Association between CDHR1 and traumatic brain injury in different tissues. A Cortex, B frontal cortex, and C hippocampus. Solid diamonds indicate probes that passed the HEIDI test and hollow diamonds indicate probes that failed the HEIDI test. Labels highlighted in maroon indicate probes that passed the Summary-data-based Mendelian Randomization threshold

The SMR analysis yields compelling results. Notably, CDHR1 exhibited a significant absence of association within the cortex (β-SMR = 0.0812947), frontal cortex (β-SMR = 0.0895947), and hippocampus (β-SMR = 0.140338). However, the expression of CDHR1 in the frontal cortex, hippocampus, and cortex may play a causal role in TBI (Fig. 4).

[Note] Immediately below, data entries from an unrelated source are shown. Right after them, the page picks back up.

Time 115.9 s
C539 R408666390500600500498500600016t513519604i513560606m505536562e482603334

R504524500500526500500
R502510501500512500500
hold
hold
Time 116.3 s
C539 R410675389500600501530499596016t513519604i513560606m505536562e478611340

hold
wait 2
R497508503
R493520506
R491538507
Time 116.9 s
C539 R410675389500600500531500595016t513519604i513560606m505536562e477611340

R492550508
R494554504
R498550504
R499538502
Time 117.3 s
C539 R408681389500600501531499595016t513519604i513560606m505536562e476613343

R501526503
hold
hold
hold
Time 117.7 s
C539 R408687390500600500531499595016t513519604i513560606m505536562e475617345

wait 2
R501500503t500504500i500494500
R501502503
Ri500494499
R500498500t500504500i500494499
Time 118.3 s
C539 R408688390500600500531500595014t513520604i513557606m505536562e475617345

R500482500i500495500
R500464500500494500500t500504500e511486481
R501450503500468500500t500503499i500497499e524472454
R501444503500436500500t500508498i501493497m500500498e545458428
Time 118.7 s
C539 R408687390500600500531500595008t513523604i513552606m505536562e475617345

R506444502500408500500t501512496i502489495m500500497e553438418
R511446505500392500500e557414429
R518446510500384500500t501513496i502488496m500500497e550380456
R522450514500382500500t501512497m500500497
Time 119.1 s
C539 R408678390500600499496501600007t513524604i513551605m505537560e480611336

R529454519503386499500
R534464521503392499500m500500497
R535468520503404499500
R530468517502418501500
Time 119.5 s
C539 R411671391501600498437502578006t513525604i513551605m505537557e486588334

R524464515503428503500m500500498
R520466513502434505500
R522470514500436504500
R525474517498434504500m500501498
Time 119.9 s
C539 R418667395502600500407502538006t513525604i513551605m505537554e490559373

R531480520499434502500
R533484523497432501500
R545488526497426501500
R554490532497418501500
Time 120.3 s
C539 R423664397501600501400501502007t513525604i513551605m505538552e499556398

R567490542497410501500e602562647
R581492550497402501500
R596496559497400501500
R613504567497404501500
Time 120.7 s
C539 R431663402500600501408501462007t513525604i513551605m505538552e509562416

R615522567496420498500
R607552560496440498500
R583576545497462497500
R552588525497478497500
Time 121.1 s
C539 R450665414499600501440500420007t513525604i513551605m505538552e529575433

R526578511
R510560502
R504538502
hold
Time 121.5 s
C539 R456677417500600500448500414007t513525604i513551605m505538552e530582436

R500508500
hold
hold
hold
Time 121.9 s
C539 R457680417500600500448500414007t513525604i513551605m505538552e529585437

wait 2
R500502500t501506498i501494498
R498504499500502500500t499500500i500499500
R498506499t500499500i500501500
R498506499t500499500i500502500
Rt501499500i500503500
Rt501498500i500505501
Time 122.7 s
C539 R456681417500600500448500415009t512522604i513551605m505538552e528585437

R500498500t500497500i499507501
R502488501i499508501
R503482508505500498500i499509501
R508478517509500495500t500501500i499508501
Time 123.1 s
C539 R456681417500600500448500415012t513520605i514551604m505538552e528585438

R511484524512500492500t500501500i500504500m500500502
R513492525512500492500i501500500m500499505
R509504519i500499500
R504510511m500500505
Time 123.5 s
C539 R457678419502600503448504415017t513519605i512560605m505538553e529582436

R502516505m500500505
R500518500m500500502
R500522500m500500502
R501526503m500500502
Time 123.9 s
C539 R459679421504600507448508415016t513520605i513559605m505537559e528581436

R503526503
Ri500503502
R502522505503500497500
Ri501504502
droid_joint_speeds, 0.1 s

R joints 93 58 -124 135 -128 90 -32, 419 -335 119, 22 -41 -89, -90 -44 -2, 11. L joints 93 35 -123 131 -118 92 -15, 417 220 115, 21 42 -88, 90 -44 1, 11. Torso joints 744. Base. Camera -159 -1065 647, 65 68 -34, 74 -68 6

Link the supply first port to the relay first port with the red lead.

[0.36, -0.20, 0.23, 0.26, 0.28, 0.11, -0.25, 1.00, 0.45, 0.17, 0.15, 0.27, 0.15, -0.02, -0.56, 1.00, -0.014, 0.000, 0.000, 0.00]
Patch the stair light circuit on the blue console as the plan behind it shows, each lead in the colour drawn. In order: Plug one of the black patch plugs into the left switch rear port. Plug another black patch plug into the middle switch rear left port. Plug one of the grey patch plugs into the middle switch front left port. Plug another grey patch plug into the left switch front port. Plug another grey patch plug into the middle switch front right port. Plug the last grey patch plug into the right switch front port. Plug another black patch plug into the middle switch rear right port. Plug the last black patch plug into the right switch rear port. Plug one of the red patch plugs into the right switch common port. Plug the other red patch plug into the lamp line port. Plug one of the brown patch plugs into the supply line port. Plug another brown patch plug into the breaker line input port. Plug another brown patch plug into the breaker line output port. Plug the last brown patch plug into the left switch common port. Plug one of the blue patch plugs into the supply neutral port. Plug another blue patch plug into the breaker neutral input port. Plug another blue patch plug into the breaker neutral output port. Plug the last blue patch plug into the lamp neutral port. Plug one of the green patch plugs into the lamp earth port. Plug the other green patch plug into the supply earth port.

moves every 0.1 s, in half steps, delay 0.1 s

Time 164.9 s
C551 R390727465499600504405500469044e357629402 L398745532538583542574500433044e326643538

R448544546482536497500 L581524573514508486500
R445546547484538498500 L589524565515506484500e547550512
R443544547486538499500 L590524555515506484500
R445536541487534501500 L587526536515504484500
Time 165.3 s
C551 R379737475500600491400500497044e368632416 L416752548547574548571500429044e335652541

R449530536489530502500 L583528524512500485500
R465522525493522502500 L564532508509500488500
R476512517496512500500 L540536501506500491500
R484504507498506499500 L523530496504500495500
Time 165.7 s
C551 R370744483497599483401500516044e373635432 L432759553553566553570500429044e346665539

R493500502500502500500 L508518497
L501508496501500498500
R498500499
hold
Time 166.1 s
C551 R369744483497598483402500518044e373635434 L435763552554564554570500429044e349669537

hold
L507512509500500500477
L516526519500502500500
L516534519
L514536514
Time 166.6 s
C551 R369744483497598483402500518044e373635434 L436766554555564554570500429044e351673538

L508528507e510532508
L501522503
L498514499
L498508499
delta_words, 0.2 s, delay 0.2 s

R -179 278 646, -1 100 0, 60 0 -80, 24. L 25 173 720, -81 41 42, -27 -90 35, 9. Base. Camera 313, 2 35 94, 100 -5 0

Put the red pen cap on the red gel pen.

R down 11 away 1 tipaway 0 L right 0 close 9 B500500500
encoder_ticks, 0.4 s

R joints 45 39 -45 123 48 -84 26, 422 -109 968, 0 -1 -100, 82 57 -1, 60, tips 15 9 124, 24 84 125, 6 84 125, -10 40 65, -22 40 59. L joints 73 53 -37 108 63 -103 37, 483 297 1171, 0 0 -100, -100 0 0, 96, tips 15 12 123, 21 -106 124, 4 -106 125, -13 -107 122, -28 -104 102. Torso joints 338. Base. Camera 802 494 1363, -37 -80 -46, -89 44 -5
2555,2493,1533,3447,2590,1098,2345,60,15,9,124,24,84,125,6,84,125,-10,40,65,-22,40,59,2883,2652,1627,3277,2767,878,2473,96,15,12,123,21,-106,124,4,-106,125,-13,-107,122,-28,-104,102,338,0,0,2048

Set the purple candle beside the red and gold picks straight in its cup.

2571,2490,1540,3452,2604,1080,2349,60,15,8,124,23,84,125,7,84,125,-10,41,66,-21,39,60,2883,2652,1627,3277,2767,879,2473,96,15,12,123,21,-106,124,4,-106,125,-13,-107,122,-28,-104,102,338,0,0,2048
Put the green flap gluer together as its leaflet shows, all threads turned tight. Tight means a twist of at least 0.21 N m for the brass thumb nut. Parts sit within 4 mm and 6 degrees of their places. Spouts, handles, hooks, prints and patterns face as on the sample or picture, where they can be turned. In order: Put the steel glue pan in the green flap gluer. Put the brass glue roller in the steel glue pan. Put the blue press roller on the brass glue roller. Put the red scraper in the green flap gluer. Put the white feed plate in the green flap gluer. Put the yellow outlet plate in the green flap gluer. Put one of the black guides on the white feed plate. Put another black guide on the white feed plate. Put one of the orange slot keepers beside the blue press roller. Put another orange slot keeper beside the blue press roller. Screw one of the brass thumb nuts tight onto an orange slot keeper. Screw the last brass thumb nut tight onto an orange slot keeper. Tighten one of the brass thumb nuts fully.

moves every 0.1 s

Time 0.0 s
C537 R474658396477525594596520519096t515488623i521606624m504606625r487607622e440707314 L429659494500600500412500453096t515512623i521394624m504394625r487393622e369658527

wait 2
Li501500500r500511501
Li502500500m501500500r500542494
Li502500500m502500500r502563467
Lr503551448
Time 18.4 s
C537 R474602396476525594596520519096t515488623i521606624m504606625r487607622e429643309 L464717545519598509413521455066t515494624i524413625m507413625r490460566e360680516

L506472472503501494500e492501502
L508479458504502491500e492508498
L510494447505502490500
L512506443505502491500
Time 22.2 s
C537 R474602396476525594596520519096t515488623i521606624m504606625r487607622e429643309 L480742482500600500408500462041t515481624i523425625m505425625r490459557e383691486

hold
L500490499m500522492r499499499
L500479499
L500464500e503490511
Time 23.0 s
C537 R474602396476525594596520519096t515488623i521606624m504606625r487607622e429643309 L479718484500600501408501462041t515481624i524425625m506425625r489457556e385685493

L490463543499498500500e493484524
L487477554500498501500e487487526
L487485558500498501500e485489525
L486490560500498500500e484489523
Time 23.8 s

Validation of CDHR1 in an In Vivo Model of TBI

In this study, we utilized a TBI model induced by gravity strikes and examined the cortical and hippocampal tissues. Through rigorous analyses using western blotting and immunohistochemistry, we elucidated the expression patterns of CDHR1. Our findings revealed a significant upregulation of CDHR1 protein expression in both the cortex (unpaired t-test, t = 15.25, df = 8, p < 0.0001) and the hippocampus (unpaired t-test, t = 8.485, df = 8, p < 0.0001) when compared with the sham group, demonstrating a consistent trend (Fig. 5A, B). This pattern was further corroborated by immunohistochemical analysis, underscoring the robustness of our results (cortex: TBI vs. sham, unpaired t-test, t = 8.929, df = 4, p = 0.0009; hippocampus: TBI vs. sham, unpaired t-test, t = 8.332, df = 4, p = 0.0011, Fig. 5C, D). We also examined the contralateral side and the expression of TBI of different severities. Thus, our data unequivocally established a direct association between CDHR1 expression and TBI.

Fig. 5

CDHR1 expression levels detected in an in vivo traumatic brain injury (TBI) model. A, B Comparative analysis of CDHR1 expression levels in distinct brain tissues (TBI vs. sham group), encompassing the cortex and hippocampus, and C, D Furthermore, fluorescence microscopy was employed to examine the fluorescence expression and quantification of CDHR1 in different brain tissues (TBI vs. sham group). The bar graph is presented as mean ± SD (n = 5, number of animals); *p < 0.05 vs. sham group

These results lead us to posit that heightened CDHR1 expression observed in the context of TBI may serve as a pivotal target for potential therapeutic interventions or diagnostic strategies.